Dear all,
I am looking to solve weighted nuclear norm minimization problem using CVX. I wonder if CVX in-built has a function written to solve the mentioned problem. Or if anyone has written a script to solve the problem, I would be very grateful if it can be shared.
Thank you very much in advance,
Please provide more details on the exact problem you wish to solve, and the properties (see below) of the weights.
As discussed in my post at Maximize the minimum singular value , the minimum singular value (for matrix dimension > 1) is neither convex nor concave. The minimum singular value is the special case of weighted nuclear norm having weight = 1 on the minimum singular value and weight = 0 on all other singular values. Therefore, the general weighted nuclear norm is not convex, and therefore can not be handled in CVX.

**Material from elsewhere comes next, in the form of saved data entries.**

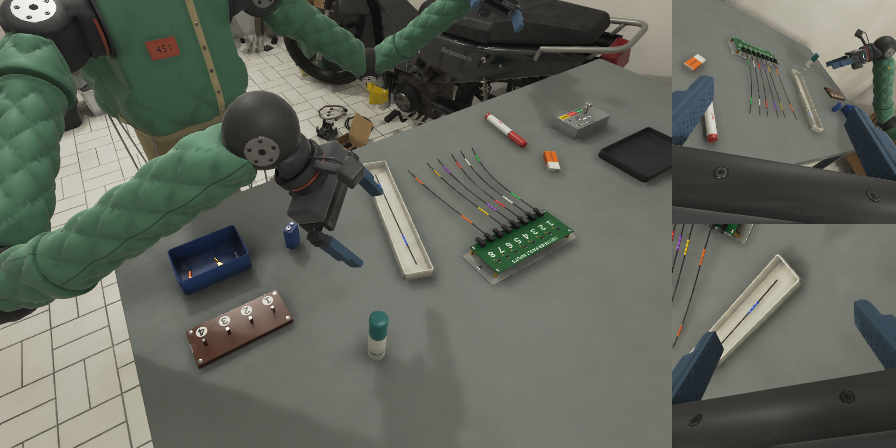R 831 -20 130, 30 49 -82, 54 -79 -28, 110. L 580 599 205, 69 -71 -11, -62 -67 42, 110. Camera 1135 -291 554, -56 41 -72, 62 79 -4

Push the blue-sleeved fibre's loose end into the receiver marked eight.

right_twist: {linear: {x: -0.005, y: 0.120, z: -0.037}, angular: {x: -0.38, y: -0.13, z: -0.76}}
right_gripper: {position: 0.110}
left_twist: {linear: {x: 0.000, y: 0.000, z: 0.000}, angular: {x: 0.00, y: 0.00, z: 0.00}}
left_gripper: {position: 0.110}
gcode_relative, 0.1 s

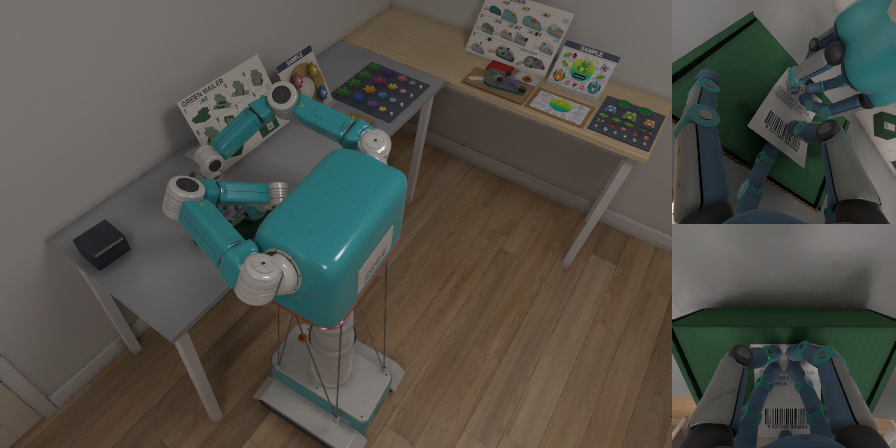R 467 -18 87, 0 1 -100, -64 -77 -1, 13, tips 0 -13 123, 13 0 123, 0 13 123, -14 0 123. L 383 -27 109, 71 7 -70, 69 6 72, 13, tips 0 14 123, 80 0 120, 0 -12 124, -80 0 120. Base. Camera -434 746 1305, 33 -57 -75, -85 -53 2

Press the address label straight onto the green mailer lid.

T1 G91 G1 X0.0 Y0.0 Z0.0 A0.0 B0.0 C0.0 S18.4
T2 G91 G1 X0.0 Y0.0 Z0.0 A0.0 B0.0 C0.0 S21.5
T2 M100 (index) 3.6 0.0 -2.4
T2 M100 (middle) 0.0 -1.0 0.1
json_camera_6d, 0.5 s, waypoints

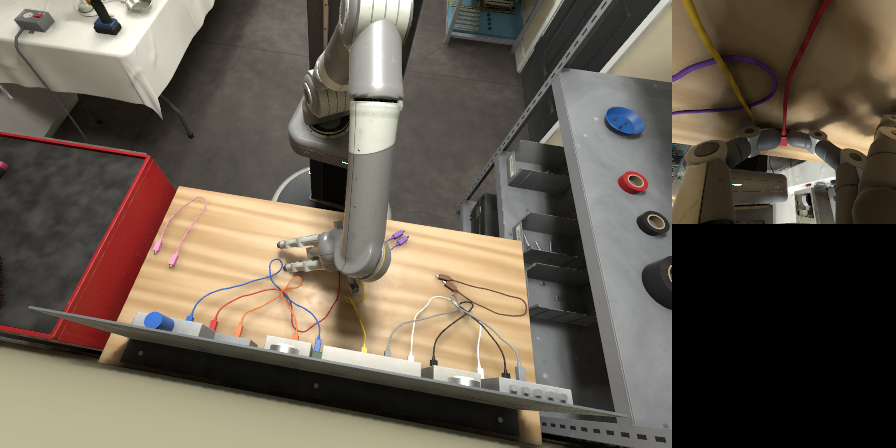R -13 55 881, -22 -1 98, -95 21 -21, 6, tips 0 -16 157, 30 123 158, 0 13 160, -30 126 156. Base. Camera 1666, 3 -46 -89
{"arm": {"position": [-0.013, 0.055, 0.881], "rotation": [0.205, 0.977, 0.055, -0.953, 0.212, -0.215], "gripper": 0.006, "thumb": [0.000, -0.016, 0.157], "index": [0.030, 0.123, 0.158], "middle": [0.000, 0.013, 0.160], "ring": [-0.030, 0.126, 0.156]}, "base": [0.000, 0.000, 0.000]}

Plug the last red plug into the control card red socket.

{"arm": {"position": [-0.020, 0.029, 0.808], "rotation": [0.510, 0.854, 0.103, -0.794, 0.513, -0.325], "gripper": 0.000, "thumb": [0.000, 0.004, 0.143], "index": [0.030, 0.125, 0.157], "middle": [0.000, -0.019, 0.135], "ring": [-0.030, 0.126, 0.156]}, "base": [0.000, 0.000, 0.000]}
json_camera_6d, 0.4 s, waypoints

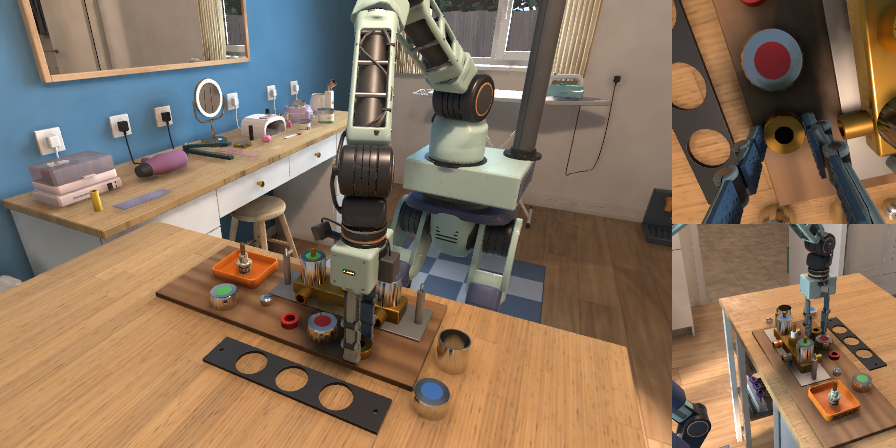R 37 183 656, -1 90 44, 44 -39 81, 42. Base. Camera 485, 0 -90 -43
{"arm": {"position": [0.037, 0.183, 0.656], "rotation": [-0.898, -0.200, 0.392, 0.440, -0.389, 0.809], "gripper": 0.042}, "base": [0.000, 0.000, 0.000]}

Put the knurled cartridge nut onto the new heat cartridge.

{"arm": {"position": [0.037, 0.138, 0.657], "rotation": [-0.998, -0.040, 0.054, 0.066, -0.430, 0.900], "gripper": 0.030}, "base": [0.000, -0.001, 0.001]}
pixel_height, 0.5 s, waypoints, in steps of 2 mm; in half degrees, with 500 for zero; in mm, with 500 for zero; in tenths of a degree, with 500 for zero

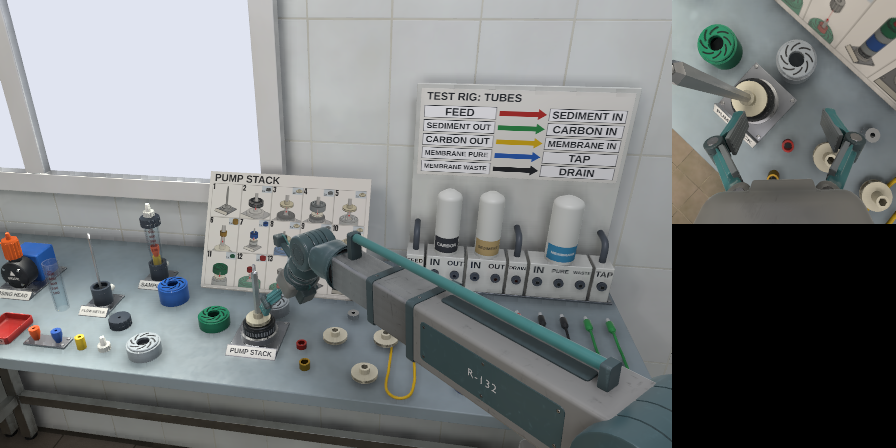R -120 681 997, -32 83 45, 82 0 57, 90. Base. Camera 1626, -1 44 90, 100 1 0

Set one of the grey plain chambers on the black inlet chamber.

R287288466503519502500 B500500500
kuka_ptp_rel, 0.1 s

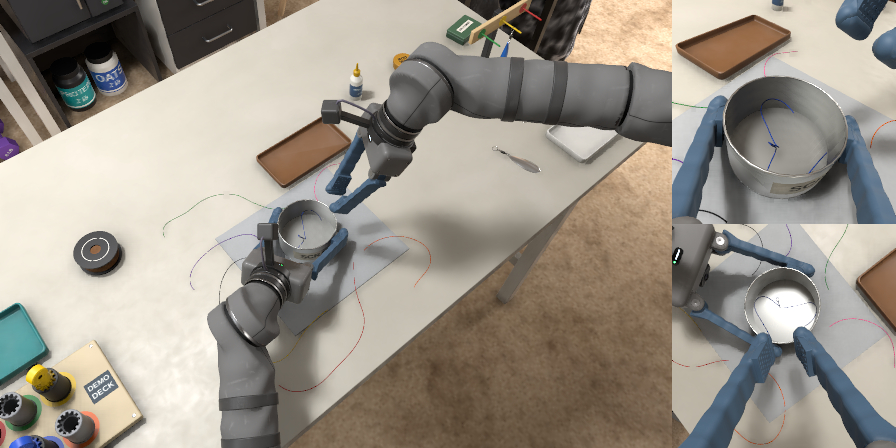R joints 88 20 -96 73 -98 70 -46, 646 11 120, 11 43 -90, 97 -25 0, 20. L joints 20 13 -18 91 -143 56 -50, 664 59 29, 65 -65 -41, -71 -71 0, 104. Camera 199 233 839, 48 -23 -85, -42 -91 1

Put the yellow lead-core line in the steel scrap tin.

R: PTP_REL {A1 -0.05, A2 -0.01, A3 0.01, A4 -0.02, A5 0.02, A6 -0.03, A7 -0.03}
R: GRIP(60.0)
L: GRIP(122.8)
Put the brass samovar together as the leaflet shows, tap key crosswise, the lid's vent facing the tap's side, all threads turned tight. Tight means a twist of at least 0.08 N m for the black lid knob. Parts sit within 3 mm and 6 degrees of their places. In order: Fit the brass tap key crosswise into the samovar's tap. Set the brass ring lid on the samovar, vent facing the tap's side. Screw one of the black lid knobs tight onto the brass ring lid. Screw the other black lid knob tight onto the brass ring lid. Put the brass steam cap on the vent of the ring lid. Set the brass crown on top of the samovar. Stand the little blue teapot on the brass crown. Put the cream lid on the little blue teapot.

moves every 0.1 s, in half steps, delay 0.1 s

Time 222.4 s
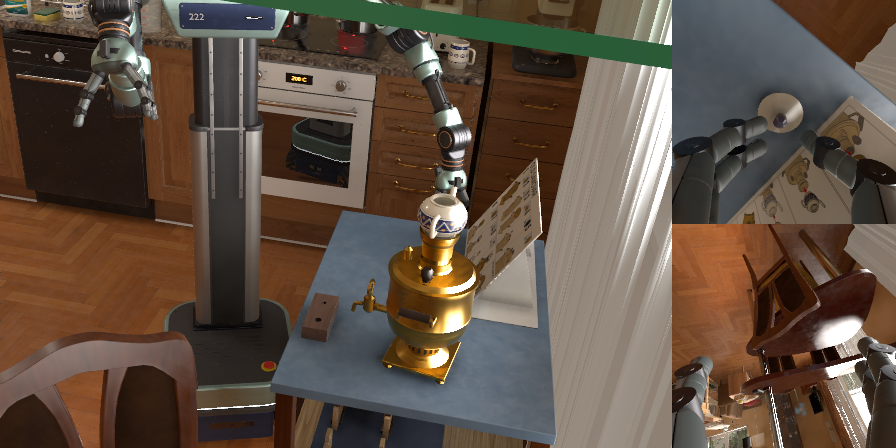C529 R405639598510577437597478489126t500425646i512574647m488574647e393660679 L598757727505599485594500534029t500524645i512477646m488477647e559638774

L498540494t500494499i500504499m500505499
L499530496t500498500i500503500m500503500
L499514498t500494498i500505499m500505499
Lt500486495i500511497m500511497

However, see the comments by Michael Grant, the CVX developer, at https://math.stackexchange.com/questions/1081446/how-is-the-nuclear-norm-convex-whereas-the-weighted-nuclear-norm-is-not , discussing the requirements on the weights in order for the weighted nuclear norm to be convex.
Also see sections 2.2.1, 2.2.2, 2.2.3 of “Weighted Nuclear Norm Minimization with Application to Image Denoisin” Gu, Zhang et al http://www4.comp.polyu.edu.hk/~cslzhang/paper/WNNM.pdf .relating to ordering of weights.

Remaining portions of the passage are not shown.